• gece gece izleyince bir garip eden film. fazla beklentiye sahip olmadan izleyince olmuş diyebiliyoruz. müzikler ise- tabi içinde bruce dickinson ve iron maiden da olunca- oldukça şık olmuş.kısacası sizi bekleyen içine bol erotizm, az biraz şiddet sıkıştırılmış, içinde dini ritüller falan barındıran ilginç seneryolu bir gerilim filmi.
  • --- spoiler ---

    bruce dickinson babamızı, aleister crowley'in ev sahibi kör adam rolüyle görüyoruz filmde. hikaye biraz kopuk ama ilk denemede o kadar kusur olsun diyelim. simon callow* ve jud charlton'ın* oyunculukları muhteşem. ingiliz aksanı'ndan pek hazzetmiyorsanız bir yerden sonra sıkılabilirsiniz. yazmamak olmaz; man of sorrows kapanış için mükemmel bir seçim olmuş.

    --- spoiler ---
  • bu albümün kapanışındaki, -yani the alchemist’in son 2-3 dakikasındaki- kabullenme, huzuru bulma bruce dickinson’ın iron maiden dan ayrılışının ardından geçirdiği depresif dönemin sona erişini sembolize eder.
  • dinlediğim en güzel heavy metal albümlerinden, izlediğim en boktan filmlerden biri.
  • senaristlerinden birisi de bruce dickinson olan konusu son derece ilginç, ancak olmamış film. aslında izlemeye kalktığımda crowley ile ilgili bir fikrim yoktu, belki de bunun için bir şey anlaşılamadı filmden. daha sonra internet ve ekşi sözlük'te edindiğim bilgilerin akabinde bir kez daha izler miyim ? hayır izlemem. bilgi sahibi olarak oturup izleseydim daha fazla keyif verir miydi ? hayır vermezdi.
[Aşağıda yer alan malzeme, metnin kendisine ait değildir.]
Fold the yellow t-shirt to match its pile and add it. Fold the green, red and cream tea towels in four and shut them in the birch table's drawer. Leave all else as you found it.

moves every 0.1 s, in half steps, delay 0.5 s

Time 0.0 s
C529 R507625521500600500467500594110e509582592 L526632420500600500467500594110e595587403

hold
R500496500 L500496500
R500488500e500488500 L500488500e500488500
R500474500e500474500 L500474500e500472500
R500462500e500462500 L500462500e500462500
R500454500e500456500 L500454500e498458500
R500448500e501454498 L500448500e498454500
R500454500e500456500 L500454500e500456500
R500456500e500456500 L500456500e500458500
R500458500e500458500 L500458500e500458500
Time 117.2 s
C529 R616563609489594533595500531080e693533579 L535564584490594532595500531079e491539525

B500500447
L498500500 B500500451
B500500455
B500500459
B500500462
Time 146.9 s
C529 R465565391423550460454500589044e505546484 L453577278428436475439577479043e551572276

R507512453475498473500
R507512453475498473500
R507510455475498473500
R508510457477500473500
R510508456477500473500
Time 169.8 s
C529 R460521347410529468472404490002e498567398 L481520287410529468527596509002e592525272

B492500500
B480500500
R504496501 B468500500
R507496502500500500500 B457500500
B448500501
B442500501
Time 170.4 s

    bruce candır; lakin bu film hem çok kopuk, hem de her şeyi öyle bir sıkıştırmış ki...
  • bruce dickinson'in iron maiden'la okult ve $eytani her ne sembolizm varsa album kapaklarina, konserlere dekor yapmasi beni her zaman killandirmi$ti, aleister crowley gibi bir sapik (ki aleister crowley harbi bir sapiktir) hakkinda film yapmasi ile satanist ögelere gönül verdigine dair pek suphem kalmadi.

    “… we’ve referred to things like the tarot and ideas of people like aleister crowley” demi$ bruce 84'te.
  • film olanı harbi korkunç bir şeydi bunun. bi bok anlaşılmıyordu.

    (bkz: gelmiş geçmiş en beyin yakan film)
  • crowley oh yeah diyerek, imdb puanına rağmen izlemeye yeltendiğim bruce dickinson ve julian doyle imzalı kopuk film.

    okültizm, dickinson falan da kurtaramadı filmi nazarımda. bir süre sonra dickinson parçalarının olduğu sahneler hariç, filmi atlayarak izleme moduna giriyorsunuz. haksızlık olmasın diyerek geri sarıyorsunuz ama harcanan zaman dışında değişen pek de bir şey olmuyor.

    spoiler falan kasmıyorum çünkü çok kötü abi. crowley'nin evsiz elemana giriştiği sahnede çalan the wicker man ve tabii ki filmin en güzel yeri olan end credits (çünkü bitiyor) kısmında giren man of sorrows haricinde bahsedecek pek de bir şey yok gibi.